Questions of how to narrate the novel weren’t the only issues Dostoevsky had to struggle through.  He was also often unsure of the identity of the characters.  Many of them morphed as the notes evolved.  This is particularly true of Sonya.  She started out as a typically Dostoevksian character—one full of contradictions.  She was both good and bad.  But as the notes progressed, her badness fell away.  Here is a particularly telling note: Sonya “answers him modestly and proudly.”  Dostoevsky had written that she answered “modestly and proudly,” but then crossed out “proudly.”  

This is a remarkable moment in Dostoevsky’s development as a writer.  Up until this time, he hasn’t really written any good characters (although, one could argue that Notes from Underground’s Liza and The Gambler’s Polina were forerunners to Sonya, but they haven’t her strength).  Most of his characters were full of paradoxes and normally veered toward being darker than not.  The main exceptions to this were children, whose personalities were still undeveloped.  Thus Sonya seems to represent a shift in Dostoevsky’s thought.  Telling of this shift is another note: 

“How disgusting people are!”

“But there are good ones, too!”

I get the impression that the first line was spoken by Raskolnikov and the second by Sonya.  Sonya emerges a voice for the goodness in people. 

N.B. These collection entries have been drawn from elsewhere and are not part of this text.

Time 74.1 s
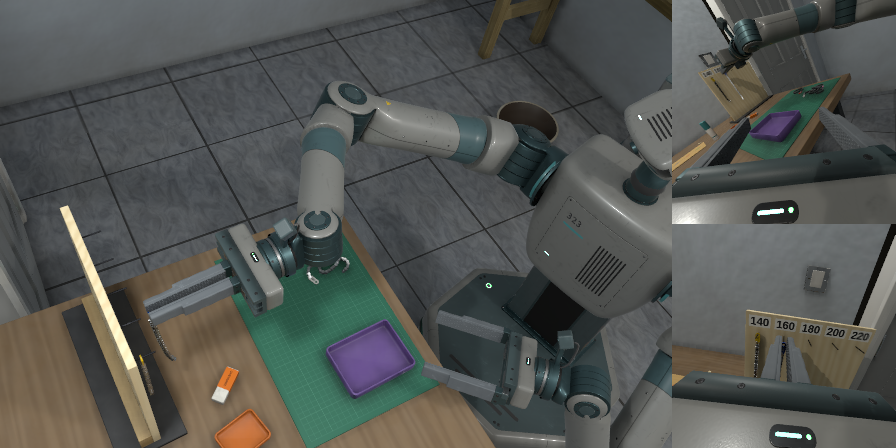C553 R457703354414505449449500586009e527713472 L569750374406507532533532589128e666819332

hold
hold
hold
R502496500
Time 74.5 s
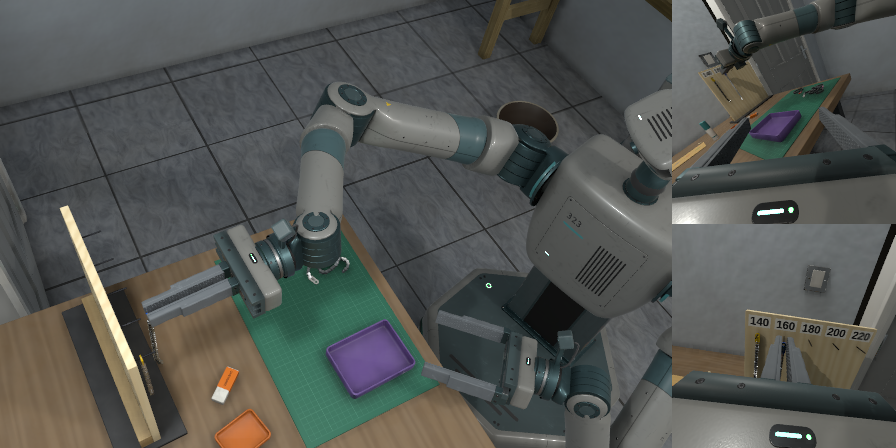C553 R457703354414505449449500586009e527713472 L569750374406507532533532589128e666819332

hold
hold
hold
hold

The creation of a new character type opens up possibilities for Dostoevsky.  He notes that Raskolnikov would go to Sonya “as if to Providence.”  Sonya, in her goodness, starts functioning  to Raskolnikov as a sort of icon, a physical surrogate for God.  This is a breakthrough for Dostoevsky.  After experimenting with romanticism in his younger years, he committed himself to literary realism.  Perhaps he found that he could get closer to exploring the human enigma in this mode.  The problem with literary realism, though, is that it limits itself to the material world.  This is a hinderance to investigating the human enigma because it forbids exploration of the spiritual side of humanity.  Setting up a character as a spiritual surrogate solves this problem.  Sonya, while just another human character and not God, is able to interact with Raskolnikov on a spiritual level because of what she represents to him.  It’s not a coincidence that not only is Crime and Punishment Dostoevsky’s first novel with a character like this, it’s also his first novel that significantly and overtly deals with the spiritual. 

His first but not his last.  He goes on to develop this scene where a character goes to another “as if to Providence” in his later novels—with Tikhon in Demons and Alyosha in The Brothers Karamazov.  

This is characteristic of Dostoevsky.  With each artistic breakthrough, he is never content to merely repeat it, but he keeps pressing forward.  This means that no matter how high he climbs, he’s always willing to struggle and risk failure.